An experimental implementation of this is available at https://github.com/eliphatfs/Real-ESRGAN/blob/master/inference_realesrgan_video_fast.py Reduced IO overhead and implemented batch inference. On my 3080 LP it is able to boost 1080p to 4k upscaling from 0.8 fps to 4 fps with the default set batch size 4 (5x speed up!). The correctness is not yet verified systematically, but it looks good.
@eliphatfs in order to implement your '_fast.py` script, may I simply drag and drop such into the vanilla Real-ESRGAN repo? I've attempted such and am running into this error:
edit: maybe I should just download and run from your repo? Thanks.
I did a few more tweaks and the frame rate is now 4.1 to 4.2 fps on my 3080 LP. For my testing video there is still 10% time doing IO, that can be made asynchronous with the main thread. But I think that is fair.
@eliphatfs in order to implement your '_fast.py` script, may I simply drag and drop such into the vanilla Real-ESRGAN repo? I've attempted such and am running into this error:
edit: maybe I should just download and run from your repo? Thanks.
Sorry. I added some instrumentation for profiling the code to analyze where the time is spent. I have removed them.
P.S. The script does not yet support alpha channels or gray-scale. Only RGB videos are supported (I think this should be the case of 99% modern videos).
extract_frame_first
may be also problematic since PNG files may have alpha channels. Maybe I will work on RGBA/L sometime later, or maybe I will just drop these parameters.
Face enhance is also not supported since it uses a different model.
An experimental implementation of this is available at https://github.com/eliphatfs/Real-ESRGAN/blob/master/inference_realesrgan_video_fast.py Reduced IO overhead and implemented batch inference. On my 3080 LP it is able to boost 1080p to 4k upscaling from 0.8 fps to 4 fps with the default set batch size 4 (5x speed up!). The correctness is not yet verified systematically, but it looks good.
Awesome patch. I test it with my 4070ti, realesr-general-x4v3 model, from 2.12 fps to 3.9 fps. I have yet to set num_process_per_gpu or else.
An experimental implementation of this is available at https://github.com/eliphatfs/Real-ESRGAN/blob/master/inference_realesrgan_video_fast.py Reduced IO overhead and implemented batch inference. On my 3080 LP it is able to boost 1080p to 4k upscaling from 0.8 fps to 4 fps with the default set batch size 4 (5x speed up!). The correctness is not yet verified systematically, but it looks good.
Could you provide same for "inference_realesrgan.py" to accelerate? I asked GPT 4.0 for 1 hr based on your file for inference_realesrgan_video_fast.py but he failed.

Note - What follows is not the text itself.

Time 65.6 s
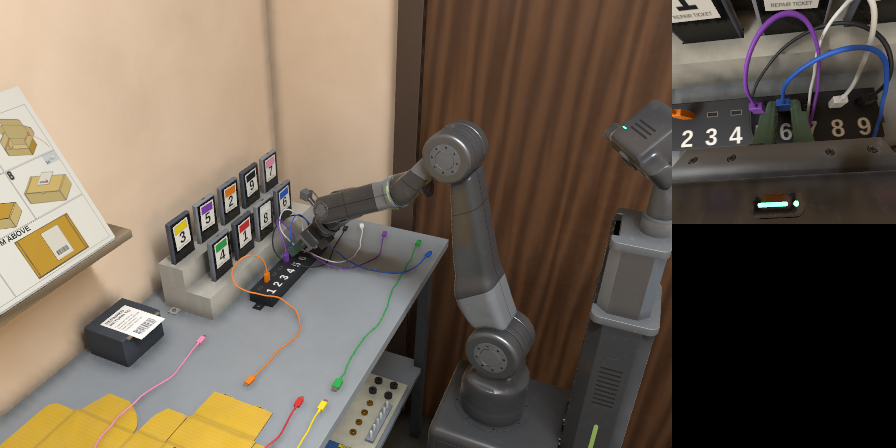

To completely extract the performance of GPU, I have created a GitHub repo (https://github.com/Kiteretsu77/FAST_Anime_VSR). I implemented it in TensorRT version and utilized a frame division algorithm (self-designed) to accelerate it (with a video redundancy jump mechanism [similar to video compression Inter-Prediction] and a momentum mechanism). Plus, I use FFMPEG to decode a smaller FPS for faster processing but the quality drop is extremely negligible. Plus, I use multiprocessing and multithreading to completely consume all computation resources. Feel free to look at this slide [https://docs.google.com/presentation/d/1Gxux9MdWxwpnT4nDZln8Ip_MeqalrkBesX34FVupm2A/edit#slide=id.p] for the implementation and algorithm I have used. In my 3060Ti Desktop version, my code can process faster than the Real-Time Anime videos for 480p video input.